Meta Ships Llama 4: Scout Fits on One GPU, Maverick Beats GPT-4o
Llama 4 introduces MoE architecture with three models. Scout has a 10M token context window. Maverick's 128 experts beat GPT-4o on LMArena. Behemoth is still training.
Maya Johnson
Meta released the Llama 4 family on April 5, 2025, marking a fundamental architecture shift: Llama 4 uses Mixture of Experts (MoE) for the first time. Three models shipped or were announced — Scout, Maverick, and Behemoth — each targeting a different scale point, according to Meta AI.

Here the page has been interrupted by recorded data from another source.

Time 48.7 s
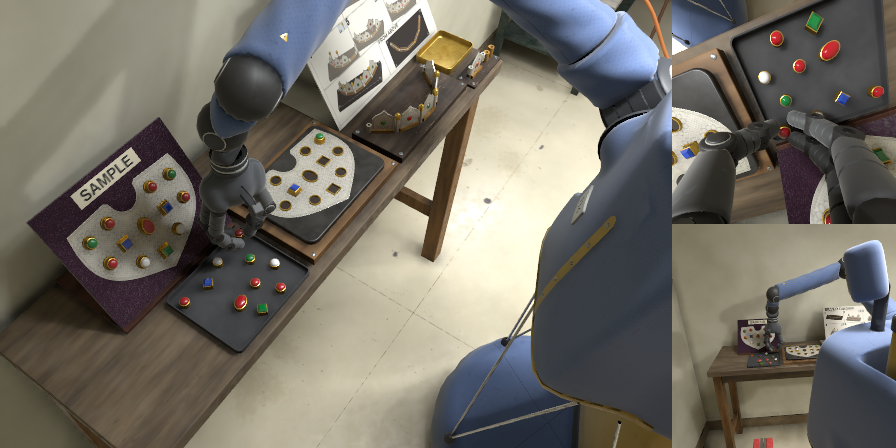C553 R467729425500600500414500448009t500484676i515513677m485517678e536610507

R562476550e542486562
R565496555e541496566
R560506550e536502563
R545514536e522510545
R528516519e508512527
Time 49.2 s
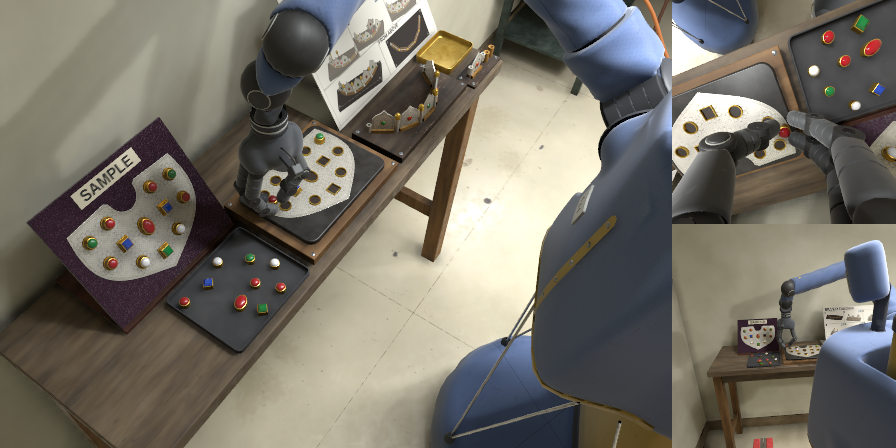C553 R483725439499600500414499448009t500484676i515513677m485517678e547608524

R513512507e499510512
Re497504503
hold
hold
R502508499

Llama 4 Scout: 10M Context on One GPU
Scout is the practical breakthrough. At 17B active parameters with 16 experts, it fits on a single H100 GPU while offering a 10M token context window — 50x larger than most competitors. That's enough to process entire codebases, book-length documents, or months of conversation history in a single prompt.
The 10M context window is particularly significant for enterprise applications that need to reason over massive document collections without retrieval-augmented generation (RAG) pipelines.

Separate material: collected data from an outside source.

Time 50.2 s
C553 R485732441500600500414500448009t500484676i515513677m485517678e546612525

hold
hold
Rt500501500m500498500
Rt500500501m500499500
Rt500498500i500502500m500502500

Llama 4 Maverick: Competing With Closed Models
Maverick scales up to 17B active parameters with 128 experts (400B total parameters). It beat GPT-4o and Gemini 2.0 Flash on LMArena with an Elo score of 1,417, making it the first open-source model to consistently outperform leading closed-source models on competitive benchmarks.

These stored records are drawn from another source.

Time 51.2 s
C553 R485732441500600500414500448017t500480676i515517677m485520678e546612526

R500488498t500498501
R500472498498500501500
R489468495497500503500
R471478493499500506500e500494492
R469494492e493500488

Maverick is natively multimodal — handling text, image, and video — pre-trained on 30T+ tokens across 200 languages. This is 2x the training data of Llama 3.
Behemoth: Still Training
Llama 4 Behemoth was announced but not yet released. At 288B active parameters and approximately 2T total parameters, it already outperforms GPT-4.5, Claude Sonnet 3.7, and Gemini 2.0 Pro on STEM benchmarks despite being mid-training.
The Open Source Statement
All released Llama 4 models are open-source, continuing Meta's strategy of undermining the commercial moat of closed-source providers. By March 2025, Llama had passed 1 billion cumulative downloads — making it the most widely deployed AI model family in history.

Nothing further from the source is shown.